Chi la dura la vince. Sassari si impone sulla Fortitudo Bologna per 85-79 al termine di una partita comunque combattuta.
È stata una partita a due facce. La prima, quella dei 20’ iniziali, è stata tutta a favore della Kigili. La seconda, quella della ripresa, invece è andata sui binari della Dinamo.
Quella del PalaSerradimigni è stata una gara frizzante, veloce e giocata ad alto ritmo dove gli attacchi spesso hanno avuto la meglio sulle difese. Il gioco rapido e a tratti confusionario ha costretto le squadre a perdere molti palloni.
Dopo un primo tempo positivo, la Fortitudo è crollata fisicamente e mentalmente nella ripresa. Sassari è stata brava a ricucire il divario e poi a prendere il largo. I sardi dopo aver toccato per due volte la doppia cifra di svantaggio, al primo allungo (+7 massimo vantaggio) hanno capitalizzato e strappato la vittoria.

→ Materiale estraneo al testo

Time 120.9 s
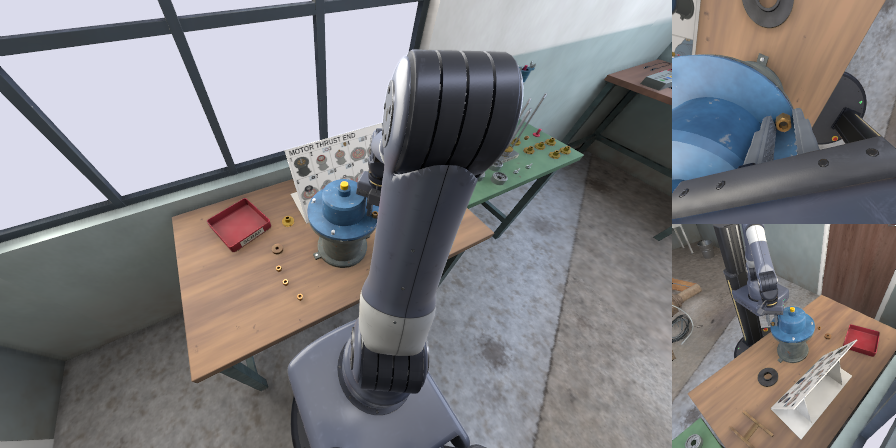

Con questo successo la Dinamo ritrova il sorriso dopo qualche passo falso di troppo, invece la Fortitudo (che ha dovuto giocarsela senza Robin Benzing e Gabriele Procida) vede ancora una volta allontanarsi la quota salvezza. La vittoria di Napoli su Brindisi la allontana di nuovo a 4 punti. Le prossime giornate saranno veramente decisive.
Per Sassari ci sono 21 punti di Filip Kruslin, 17 di Gerald Robinson, 16 di Miro Bilan, 14 di Eimantas Bendzius e 10 di Ousmane Diop.
Per la Fortitudo invece arrivano 18 punti da Pietro Aradori, 17 da Vasilis Charalampopoulos, 16 da Geoffrey Groselle, 15 da Branden Frazier e 10 da James Feldeine.
La cronaca.
La partita comincia a ritmi elevati. Prima Sassari prova a mettere il naso davanti sul 9-4, poi però la Fortitudo guidata da Charalampopoulos risponde con un contro-parziale che porta la Kigili sul 13-19. Il vantaggio degli ospiti aumenta con la tripla di Feldeine sul 13-24. I dieci minuti inaugurali si chiudono sul 19-27.
Sassari comincia fortissimo il secondo quarto, la Fortitudo perde concentrazione e la Dinamo accorcia sul -2 (25-27).
Il match comunque prosegue sulla via dell’equilibrio, ma sul finire di quarto è la Effe che prova a riprendere il largo. Aradori e Frazier siglano il 47-54 all’intervallo.
La Kigili parte fortissimo con un parziale di 5-0 che la porta sopra la doppia cifra di vantaggio, ma poi due palle perse sulla pressione di Sassari ed i canestri di Diop e Bendzius costringono Martino al timeout sul 53-61.
La Dinamo prosegue nel suo momento positivo e accorcia sul -3 (63-66). La Fortitudo si blocca in attacco, Sassari ne approfitta e chiude il terzo quarto avanti 68-67.
Il quarto quarto comincia come era finito il terzo. C’è solo Sassari in campo che allunga con Bilan e Gentile sul +7 (78-71).
La Fortitudo prova a ricucire, con Durham ha la tripla del pareggio nelle mani, ma la fallisce. Sassari vince 85-79.